What makes Bombay the ‘city of dreams’ is not just its endless opportunities but a collective public imagination that holds within itself the desires, aspirations, and fascinations of millions of people that have attempted to leave behind a mark in this megalopolis.

From high-reaching skylines to thronging bylanes, Bombay has a place for everyone with a dream to materialise and a story to share. Ever since the city’s inception in 1668, there have been several thinkers, artists, creatives, and planners who have tried to visualise what this ideal city of dreams would look like. Bombay Imagined: An Illustrated History Of An Unbuilt City is an archive of 200 unrealised urban visions collected by architect and urban planner, Robert Stephens.

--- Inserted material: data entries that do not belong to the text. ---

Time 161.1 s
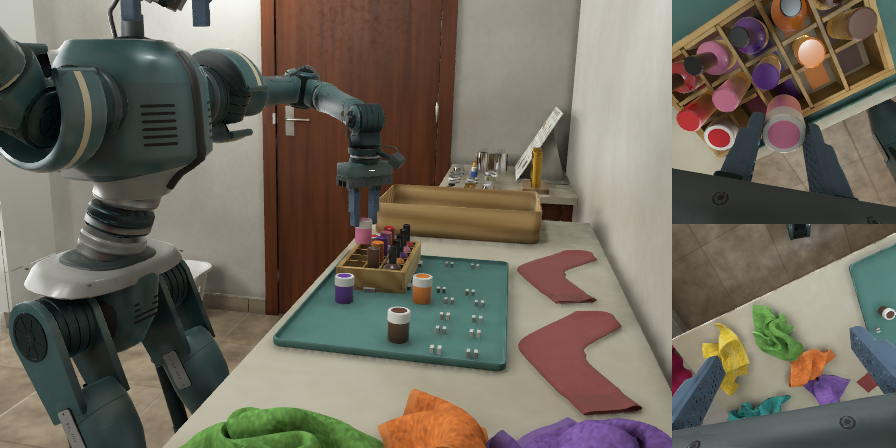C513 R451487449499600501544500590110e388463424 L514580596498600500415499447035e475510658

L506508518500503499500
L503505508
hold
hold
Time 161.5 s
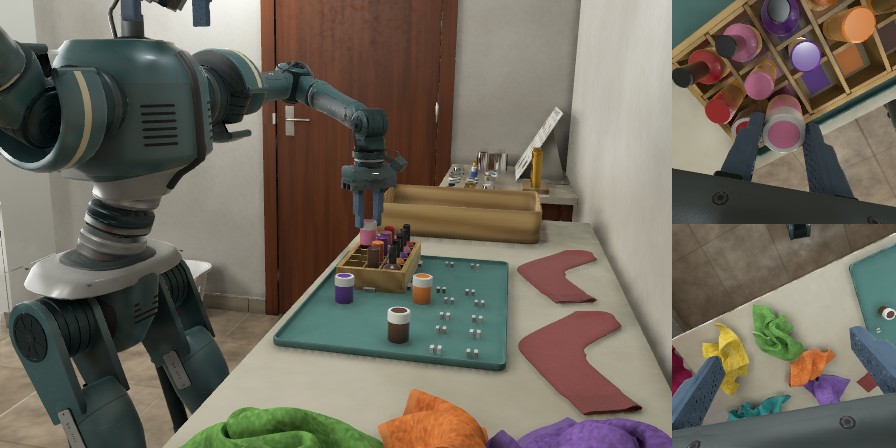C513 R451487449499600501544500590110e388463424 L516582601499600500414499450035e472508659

These visual aspirations include humane housing, expanded parks, sanitation systems, and more. The ideas are preserved and illustrated through maps, creatives, and other forms of visual expressions of a city’s lost futures.

The collection which took over seven years to compile contains excerpts and chapters that spans over 400 years right from the late 1600s to the 21st century. Each excerpt expels a vision for a futuristic Bombay that is ambitious yet rooted in the local culture and context that engulfed the city in that given period of time.

Some aspects of the book also give a brief insight into the neighbourhoods that perished in the sands of time while others mark the transition of certain nooks and corners that evolved gracefully over time. The book which is available for pre-order here, will be officially released in March 2022.